In defence of the fashion runway gimmick

The SS23 season was one of SEO stunts and cheap gags – and it was all the better for it

Fashion is an industry based on conjecture. Most of the clothing paraded at shows will never leave the runway – one version is made, to be worn once, by one model. In fact, thousands of garments are never commercially produced, because on the catwalk, creativity is simply a ruse for all the boring stuff that actually sells. So to watch these pieces trundle out season after season, let alone write about them, is an act founded in fantasy. The scam is the central proposition: convince people to buy stuff they don’t actually need on the vague promise that it will somehow bring them closer in line with themselves. So it’s easy to give oxygen to cynical hot takes lambasting the methods designers use to market their product to the masses, because fashion is ephemeral and fashion is stupid – right?

The SS23 season was one of cheap gimmicks and SEO stunts, apparently. NCT’s JENO walked for Peter Do, Gucci sent out 68 sets of identical twins, Beate Karlsson made each and every one of her models fall over, Paris Hilton closed Versace, FKA twigs closed Miu Miu, and Bella Hadid closed Coperni with a dress being airbrushed onto her body in real-time. The headlines wrote themselves. That last instance, according to critics, was at best a sorry indictment of culture, and at worst, a misogynistic vision of a woman bending to the whims of men. It couldn’t compete with the horror (!) and the beauty (!!) of Alexander McQueen pelting Shalom Harlow with paint – and how dare people draw comparisons between the two. Yes, Coperni’s gag may have been a little concept thin, but there is merit and intellect to be found in the silly tricks of fashion week, which is so often a joyless carousel of boring clothes.

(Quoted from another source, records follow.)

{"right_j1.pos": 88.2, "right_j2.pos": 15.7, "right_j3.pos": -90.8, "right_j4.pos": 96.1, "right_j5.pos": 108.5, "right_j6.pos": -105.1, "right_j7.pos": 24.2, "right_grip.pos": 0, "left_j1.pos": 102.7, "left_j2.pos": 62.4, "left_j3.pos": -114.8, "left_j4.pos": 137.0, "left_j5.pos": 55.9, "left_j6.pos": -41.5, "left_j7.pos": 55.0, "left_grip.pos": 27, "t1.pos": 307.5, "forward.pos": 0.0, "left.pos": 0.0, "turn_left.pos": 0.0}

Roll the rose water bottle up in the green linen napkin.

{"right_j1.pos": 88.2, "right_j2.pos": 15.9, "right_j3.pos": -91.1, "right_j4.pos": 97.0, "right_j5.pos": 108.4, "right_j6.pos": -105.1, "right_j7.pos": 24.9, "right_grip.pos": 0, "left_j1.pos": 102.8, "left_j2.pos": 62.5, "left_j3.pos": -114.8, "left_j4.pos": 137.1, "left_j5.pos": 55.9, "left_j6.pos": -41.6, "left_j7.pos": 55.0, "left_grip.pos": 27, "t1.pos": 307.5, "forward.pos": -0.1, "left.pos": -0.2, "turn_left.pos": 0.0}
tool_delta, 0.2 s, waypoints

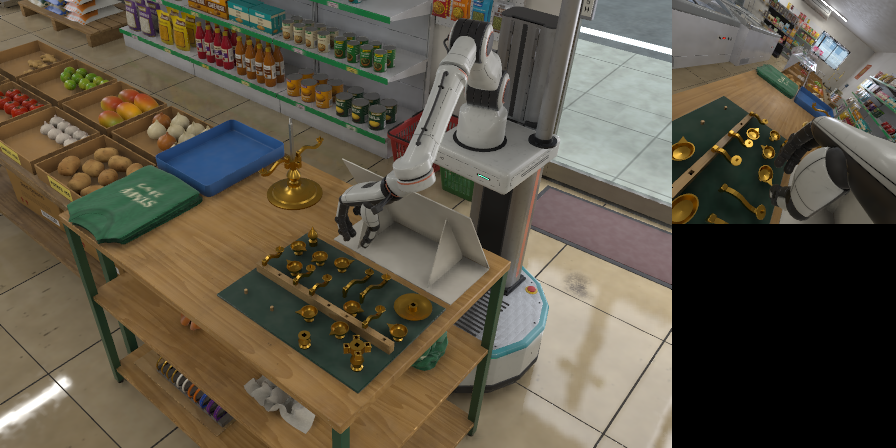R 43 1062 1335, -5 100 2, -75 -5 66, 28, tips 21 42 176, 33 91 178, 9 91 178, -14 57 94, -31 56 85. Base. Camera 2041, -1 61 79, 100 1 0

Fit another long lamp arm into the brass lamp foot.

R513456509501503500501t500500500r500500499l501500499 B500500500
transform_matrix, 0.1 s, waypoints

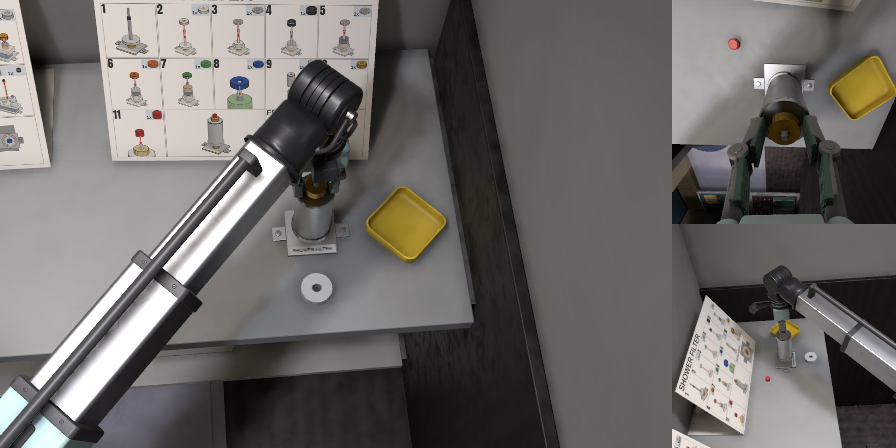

Social media has created a new lens for literally anything and everything to be tirelessly scrutinised, but finding the real worth in something is a much harder project. At this point, we all know what the phrase “attention economy” means – it’s not interesting and nor is it noble to reduce everything to vacuous, algorithmic fodder. To see a supermodel strut onto the catwalk in her underwear and leave in a strapless dress made of liquid fibre is fun, and perhaps it doesn’t need to be more than that. It may have taken 15 minutes from start to finish, but it’s been sped up on Instagram and the effect is quite bewitching actually. The same goes for Paris Hilton stropping down Donatella Versace’s runway like someone’s just asked her to complete a menial task. It was Donatella, after all, who first recognised the power of a celebrity cameo, converging fashion with pop culture in the 90s.

It’s a point worth remembering: we’ve always looked for spectacle in fashion. McQueen was the master – obviously – followed by Galliano, Margiela, Mugler, Chalayan, Gaultier and all the other greats, but to constantly look over our shoulder and laud the past is retroactive and derivative. We can no quicker return to the theatre of McQueen’s playhouses as we can return to a time before phones had cameras. And people once thought the twists and turns of a McQueen show were misogynistic gimmickry, too. Besides, doing something fun and doing something in an attempt to go viral are not mutually exclusive. Jonathan Anderson’s turn as meme merchant is a good example of that; creating bizzaro pieces like egg-splat heels and car-dress hybrids that are both lighthearted and travel well on the feed. We need to stop expecting fashion to be more than it’s capable of – there is often value in cheap thrills.